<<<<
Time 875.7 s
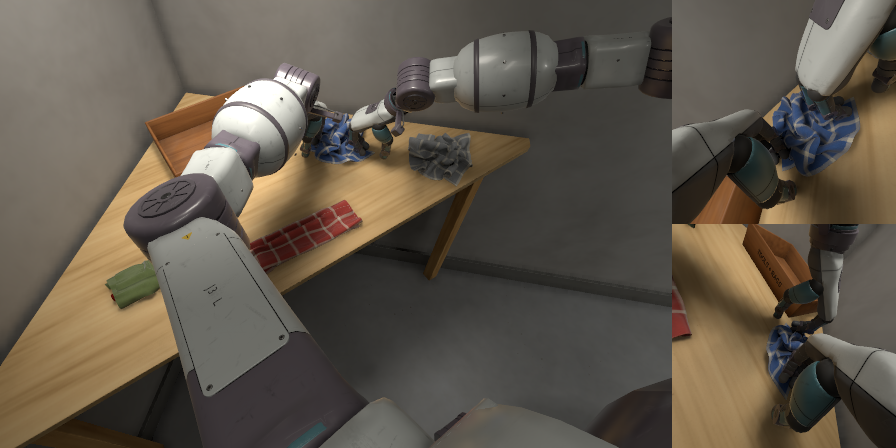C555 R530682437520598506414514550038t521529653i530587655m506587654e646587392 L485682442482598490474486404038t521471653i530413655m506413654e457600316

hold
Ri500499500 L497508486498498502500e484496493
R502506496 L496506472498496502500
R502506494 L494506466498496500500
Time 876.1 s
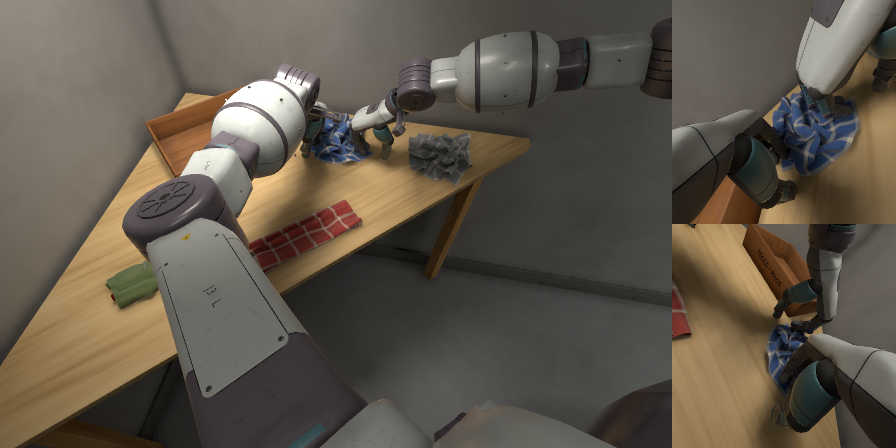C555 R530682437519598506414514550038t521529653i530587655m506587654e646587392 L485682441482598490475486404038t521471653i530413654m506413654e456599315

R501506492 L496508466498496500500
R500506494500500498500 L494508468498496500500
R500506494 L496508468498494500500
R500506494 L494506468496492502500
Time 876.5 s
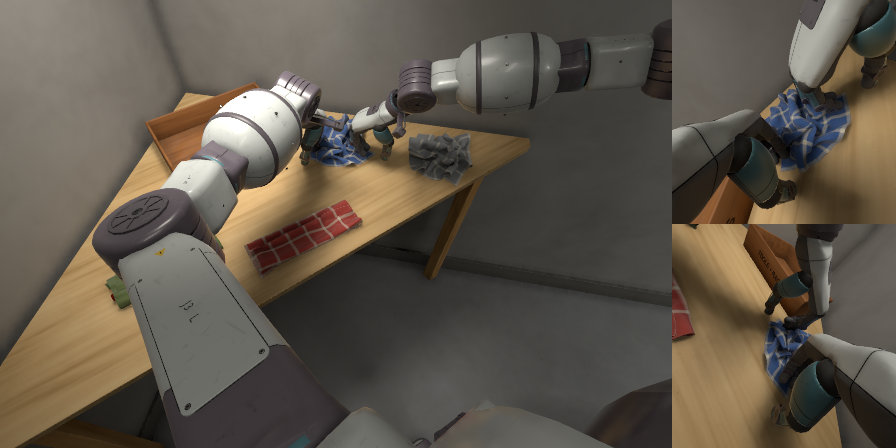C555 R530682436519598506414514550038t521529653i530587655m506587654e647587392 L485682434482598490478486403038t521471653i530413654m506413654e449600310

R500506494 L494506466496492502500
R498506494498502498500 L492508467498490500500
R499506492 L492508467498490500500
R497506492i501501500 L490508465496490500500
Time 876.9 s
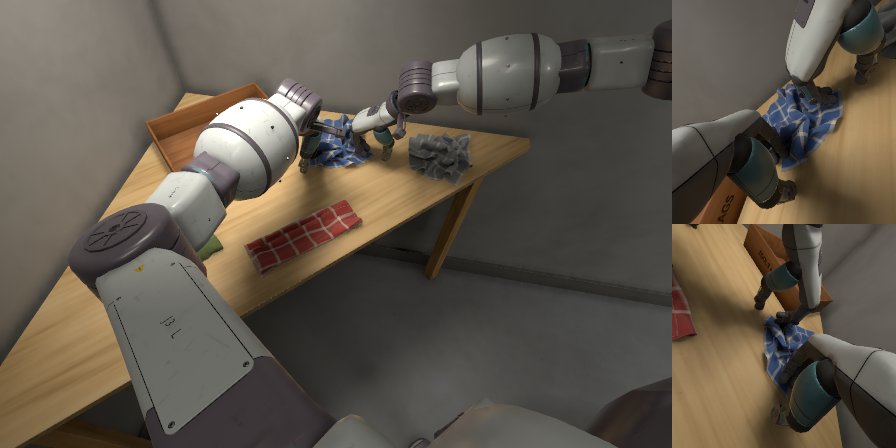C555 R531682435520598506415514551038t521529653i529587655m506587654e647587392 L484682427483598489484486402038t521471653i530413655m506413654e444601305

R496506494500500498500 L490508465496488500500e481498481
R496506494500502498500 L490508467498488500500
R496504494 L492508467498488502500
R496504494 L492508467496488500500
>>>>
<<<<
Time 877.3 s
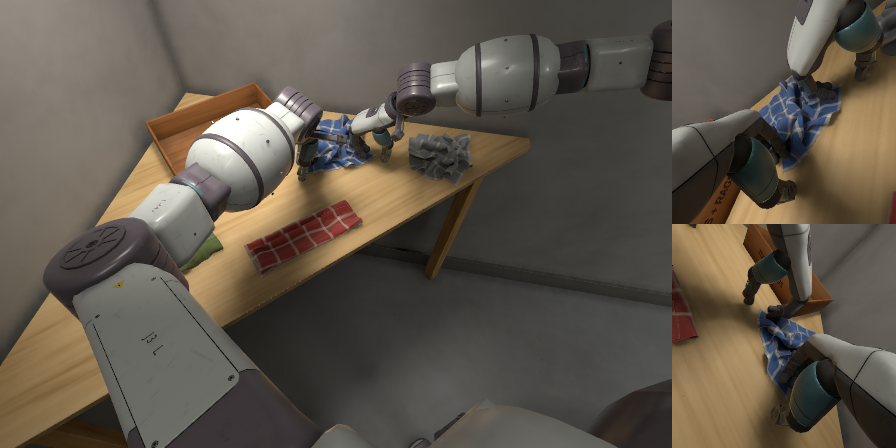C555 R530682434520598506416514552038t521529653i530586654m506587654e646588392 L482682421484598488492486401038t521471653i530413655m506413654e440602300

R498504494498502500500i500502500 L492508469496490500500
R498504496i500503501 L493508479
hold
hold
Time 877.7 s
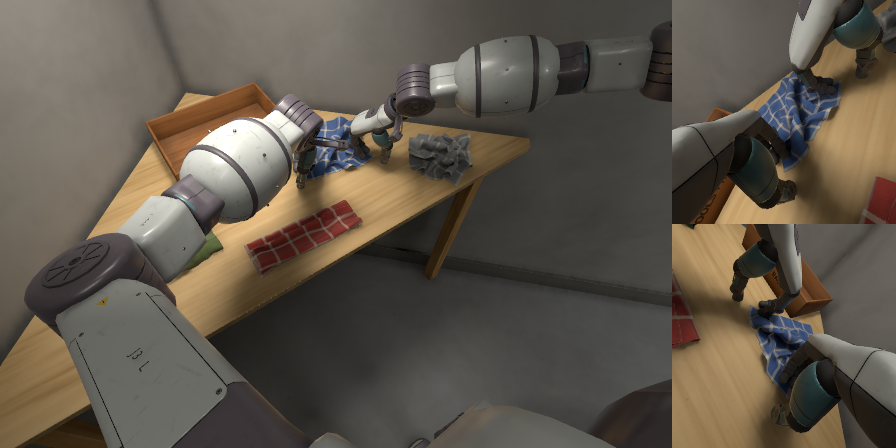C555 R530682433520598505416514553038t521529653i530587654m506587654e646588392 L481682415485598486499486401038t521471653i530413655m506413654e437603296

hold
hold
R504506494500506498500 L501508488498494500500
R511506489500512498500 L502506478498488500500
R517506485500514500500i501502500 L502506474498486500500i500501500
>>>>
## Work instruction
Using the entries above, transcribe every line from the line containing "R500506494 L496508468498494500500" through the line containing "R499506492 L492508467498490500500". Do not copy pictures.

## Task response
R500506494 L496508468498494500500
R500506494 L494506468496492502500
Time 876.5 s
C555 R530682436519598506414514550038t521529653i530587655m506587654e647587392 L485682434482598490478486403038t521471653i530413654m506413654e449600310

R500506494 L494506466496492502500
R498506494498502498500 L492508467498490500500
R499506492 L492508467498490500500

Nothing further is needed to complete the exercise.